Jonas P. DeMuro is a freelance reviewer covering wireless networking hardware.

  • blackmagnum
    I am waiting for Apple to update their cheaper Airport Express base station to AC bandwidth. The current one gave me no proplem at all for various types and brands of wifi adaptors.
    Reply
  • marraco
    I have a linksys router and a huawei. I also have some laptops with internal WiFi plaques, some USB WiFi dongles, and many phones and tablets..

    The huawei dongle works well with the huawei router, and so does SOME internal WIFi plaques.

    On the lynksys router, MOST internal WiFi plaques work better, but not all, and not all the USB devices.

    Worse, everything changes when many devices are added to the network, like a large number of laptops, phones, tablets which the family, friends and neighbors overlap, accessing my network or other networks I don't use.

    At this moment IssiDer shows 2 dozen devices at reach of my PC, and I don't have any control over them.

    So, I never trust Tomshardware reviews. They don't test WiFi equipment against a variety of different devices, and they don't check for interference from other networks, and under different channels.

    The focus tends to be over performance in isolated and controlled state, but that says little or nothing about real world behavior.

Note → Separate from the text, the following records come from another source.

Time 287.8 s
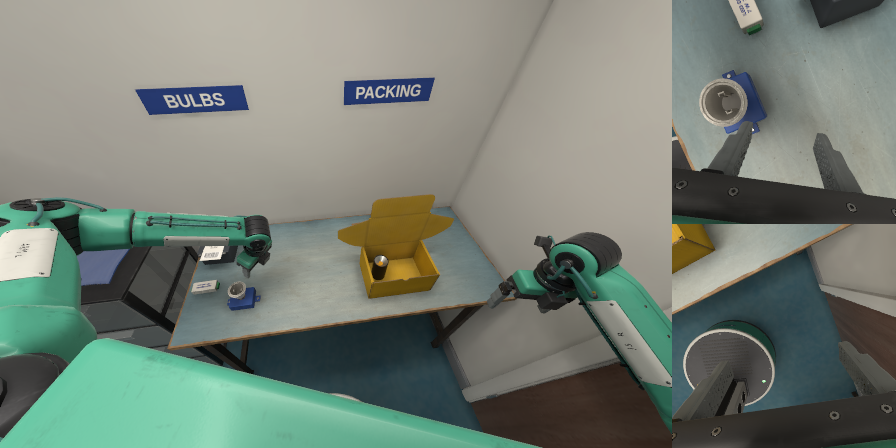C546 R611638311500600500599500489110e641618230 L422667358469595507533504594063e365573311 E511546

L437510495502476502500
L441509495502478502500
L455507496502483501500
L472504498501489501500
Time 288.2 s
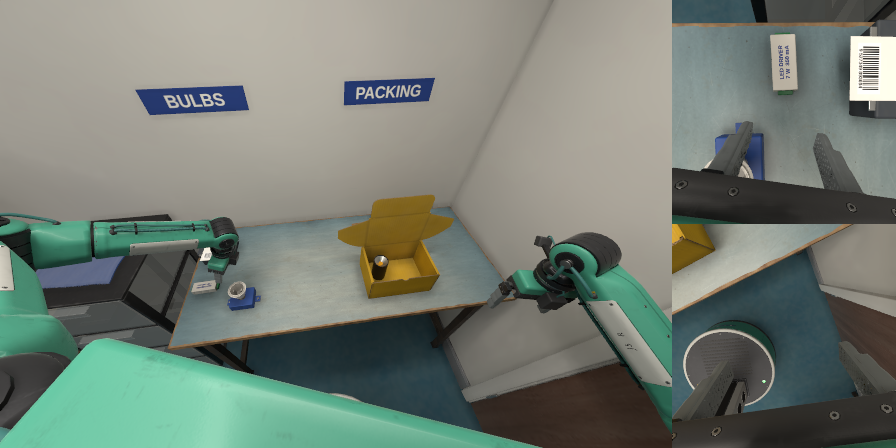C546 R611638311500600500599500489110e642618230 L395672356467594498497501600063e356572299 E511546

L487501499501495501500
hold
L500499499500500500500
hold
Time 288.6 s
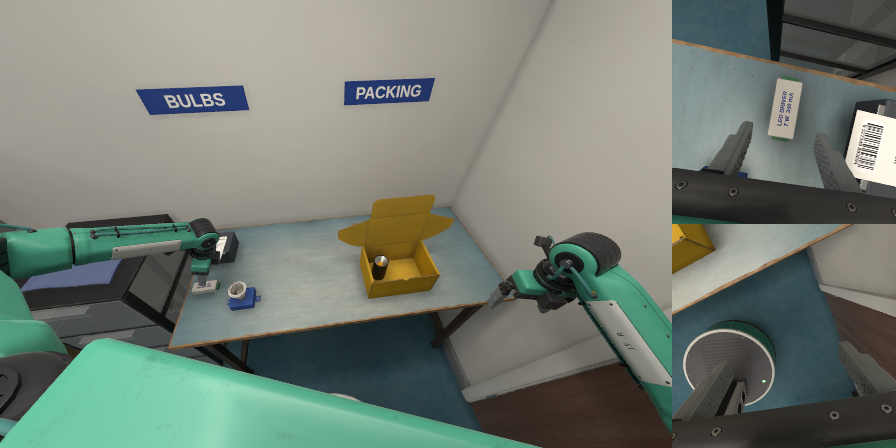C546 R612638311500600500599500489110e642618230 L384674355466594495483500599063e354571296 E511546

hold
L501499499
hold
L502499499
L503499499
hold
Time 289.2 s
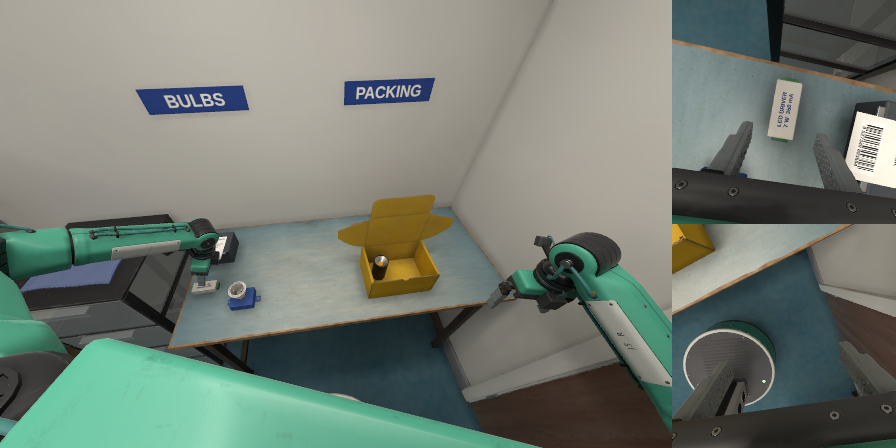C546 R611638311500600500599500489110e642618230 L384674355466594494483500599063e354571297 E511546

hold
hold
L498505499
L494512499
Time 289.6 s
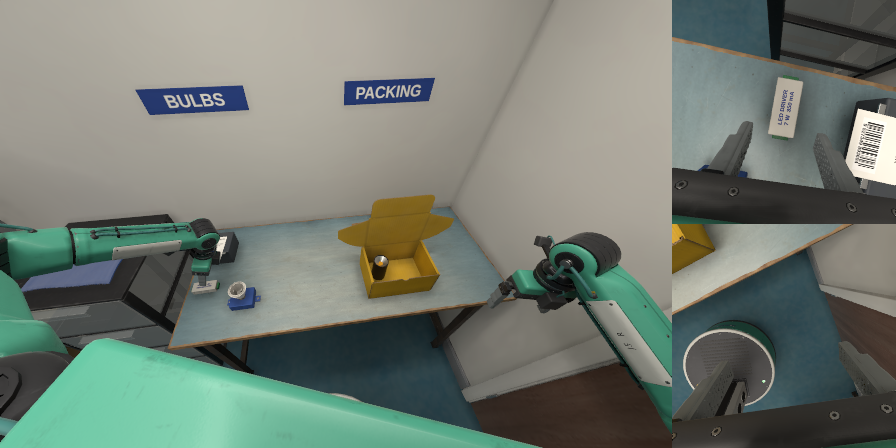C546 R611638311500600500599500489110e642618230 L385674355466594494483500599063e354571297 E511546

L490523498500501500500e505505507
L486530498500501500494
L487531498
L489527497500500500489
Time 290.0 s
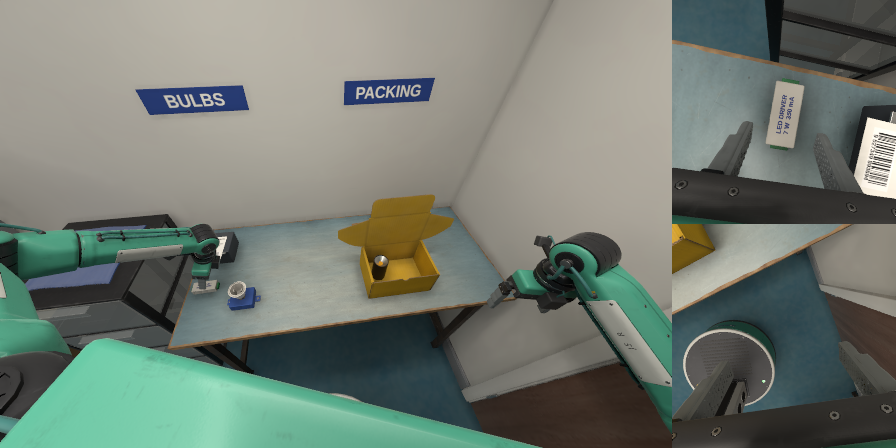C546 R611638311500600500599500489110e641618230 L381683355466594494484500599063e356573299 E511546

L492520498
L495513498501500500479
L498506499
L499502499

    When the air gets filled with other networks, and many different devices are connected to the router, robustness is far more valuable than pure speed.

    Also, it does not matter if a specific router performs best with the non disclosed device inside the laptop used by tomshardware for benchmarking, because I may have a different WiFi plaque, and different WiFi USB dongles.
    Reply
  • Foxlife
    Please keep in mind and add to test methodology the fact that those usb dongles eat up cpu usage, in some case quite significantly vs integrated (within the laptops themselves) solutions.
    Reply
  • tsnor
    Foxlife said "Please keep in mind and add to test methodology the fact that those usb dongles eat up cpu usage, in some case quite significantly vs integrated (within the laptops themselves) solutions."

    I'm surprised by this, given the internal wifi solutions are typically simply mini pci cards. Do you have any references ?

    ---

    I'm looking forward to the actual test results! The test procedures look good.
    Reply
  • dthx
    Nice article. I do appreciate the transparency on your testing methods.
    It is just one way of testing and my experience with some brands that I'll avoid to buy at all cost often differs from your test results. For example, I always had bad luck with anything d-link makes.
    But nothing's perfect in this world, especially when playing with radio waves, So although your methodology will never be 100% accurate due to possible interference from the neighbourhood and maybe the microwave oven of your kitchen, I'd rather choose your methodology (close to the real life usage) over any tests done in specialized labs with all tests executed inside a Faraday cage.
    Reply
  • getochkn
    Why does your picture not show the 2 end antenna's at 45 degree angles like you said you did?
    Reply
  • willy481
    I think most people would rather not have to buy an external WiFi dongle for their laptop or NUC - double whamy as as pay twice to lose 1 port, so are you able to test the most popular mPCIe WiFi-AC cards that laptop makers typically include, in particular the Intel Dual Band Wireless-AC 7260 and its recent replacement the 7265 ?. I realise this not as simple as testing external dongle due the fact laptops dont all use identical antenna designs - so just test in a laptop that uses a typical antenna design -better than nothing; perhaps also test the popular D54250 NUC which uses the above 7260 - think all Intel NUCs use similar box & dual internal antenna
    Reply
  • EdJulio
    Why does your picture not show the 2 end antenna's at 45 degree angles like you said you did?

    The cart is designed to be mobile so it got shifted around during testing. Plus we're constantly switching routers around. The pic caught the cart on an off-day. I swapped out the old pic with a new one. Thanks for the note!!!